El 5 de noviembre debiera declararse día de la vergüenza nacional para El Salvador, luego que la Cámara Primero de lo Penal resolviera que los tocamientos atribuidos al magistrado Eduardo Jaime Escalante (contra una menor de 10 años) no tienen la gravedad y trascendencia necesaria para ser constitutivo del delito agresión sexual, sino que más bien representa una falta penal de actos contrarios a las buenas costumbres y al decoro público.

Esa fecha también debe ser declarada de luto nacional, porque nos recuerda que en materia de la garantía de los derechos humanos (especialmente de los grupos más vulnerables) la justicia es selectiva según clase social, género, etnia y otros factores de estratificación social que se reproducen en la aplicación del Derecho. Para muestra, según la Cámara Primero de lo penal, el tocamiento que el magistrado Escalante hizo a la menor es una falta y no un delito, debido a que: ocurrió en un espacio público y encima de la ropa, no se comprobó la afectación a la víctima y no se hizo uso de violencia. Por lo tanto, de acuerdo con la resolución, el caso no reúne las condiciones para ser tipificado como delito de agresión sexual tal y como se define en la Ley.

Con semejante interpretación lo que queda reflejado es que en El Salvador la aplicación del Derecho no solo es limitada, sino que fundamentalmente misógina. Porque este tipo de resoluciones no se tratan de hechos aislados sino que más bien de una norma. Por ejemplo, en 2017 tras un análisis de 284 versiones públicas de sentencias definitivas en casos de violación a menor o incapaz, el periódico digital El Faro reveló que un 42 % (119) de las sentencias resultaron absolutorias, con lo que los acusados se salvaron de una condena de hasta 20 años de prisión. Según dicho estudio, «en el ámbito del sistema de justicia salvadoreño la violencia sexual hacia niñas menores de 15 años parece estar tan normalizada que hasta hay quienes hablan de “delitos sabrosos” o “delitos de amor” para referirse a ella».

Así, de acuerdo con el citado análisis, en algunos casos de las resoluciones absolutorias, aunque exista un delito probado y se confirme la participación del agresor por medio de una prueba de ácido desoxirribonucleico (ADN), el imputado puede resultar absuelto. Para ello, «los jueces echan mano de argumentos como que el imputado desconocía la ley, o que condenarlo causaría un mayor perjuicio que un beneficio, o que el móvil del violador era formar un hogar con la menor de edad, o que la niña “aparentaba ser toda una señorita”».

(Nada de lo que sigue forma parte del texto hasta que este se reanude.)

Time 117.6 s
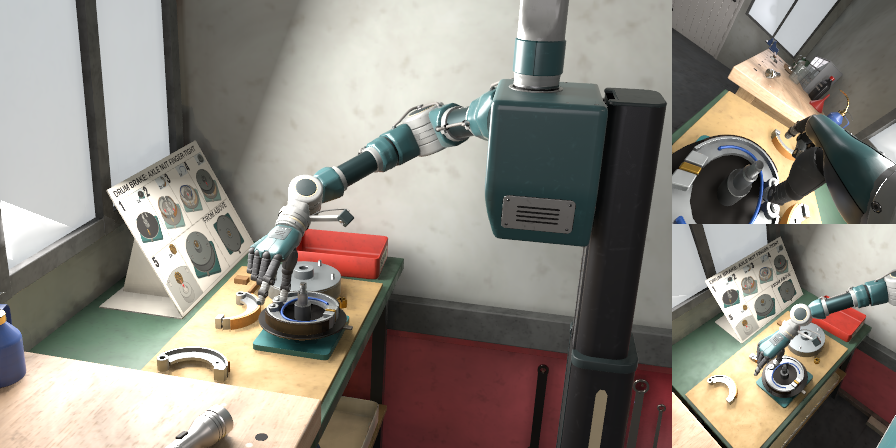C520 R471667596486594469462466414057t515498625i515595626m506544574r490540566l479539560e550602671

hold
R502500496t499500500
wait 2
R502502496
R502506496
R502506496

Este actuar por parte de quienes debieran impartir justicia resulta preocupante e indignante. Sobre todo cuando, según el Instituto de Medicina Legal de El Salvador, en 2017 alrededor de 1,442 niñas y adolescentes entre los 10 y 19 años de edad fueron víctimas de violencia sexual y 62.6 % de los casos ocurrió en sus propias viviendas. A pesar de ello, según cifras del Grupo de Diarios América (GDA), en el período 2013-2018 tan solo 452 personas fueron condenadas por violación, es decir, apenas 9% de los 4,976 casos de abusos de niñas y adolescentes que se reportaron en dicho quinquenio.

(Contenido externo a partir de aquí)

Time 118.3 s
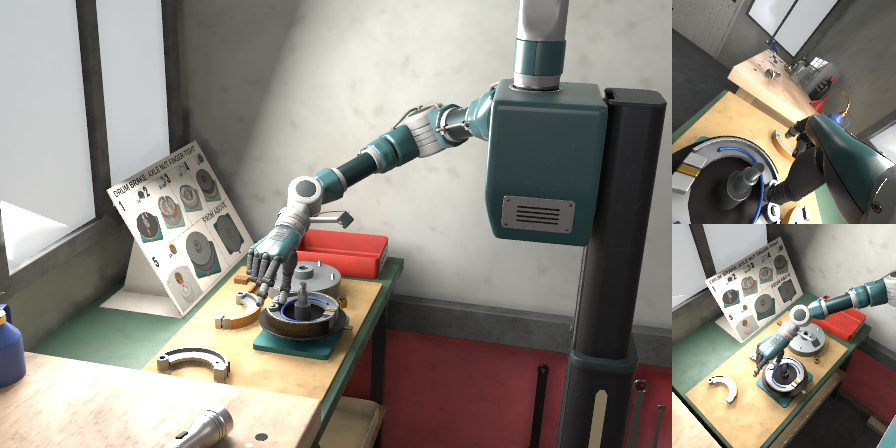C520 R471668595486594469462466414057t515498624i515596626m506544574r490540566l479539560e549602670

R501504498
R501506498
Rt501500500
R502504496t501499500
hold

Con este panorama, queda más que evidenciado que en El Salvador el Derecho tiene género que se escribe y ejecuta en clave masculino. Para transformarlo no solo necesitamos de nuevas leyes que protejan los derechos de todas las personas en igualdad de condiciones, sino que fundamentalmente de un funcionariado feminista y comprometido con el cambio estructural que necesita nuestra sociedad. También requerimos una sociedad que repudie este tipo de resoluciones y exija cambios para que quede claro que tocar niñas y niños es delito; solo así podremos avanzar en la senda de una justicia real que contribuya al desarrollo y la democracia.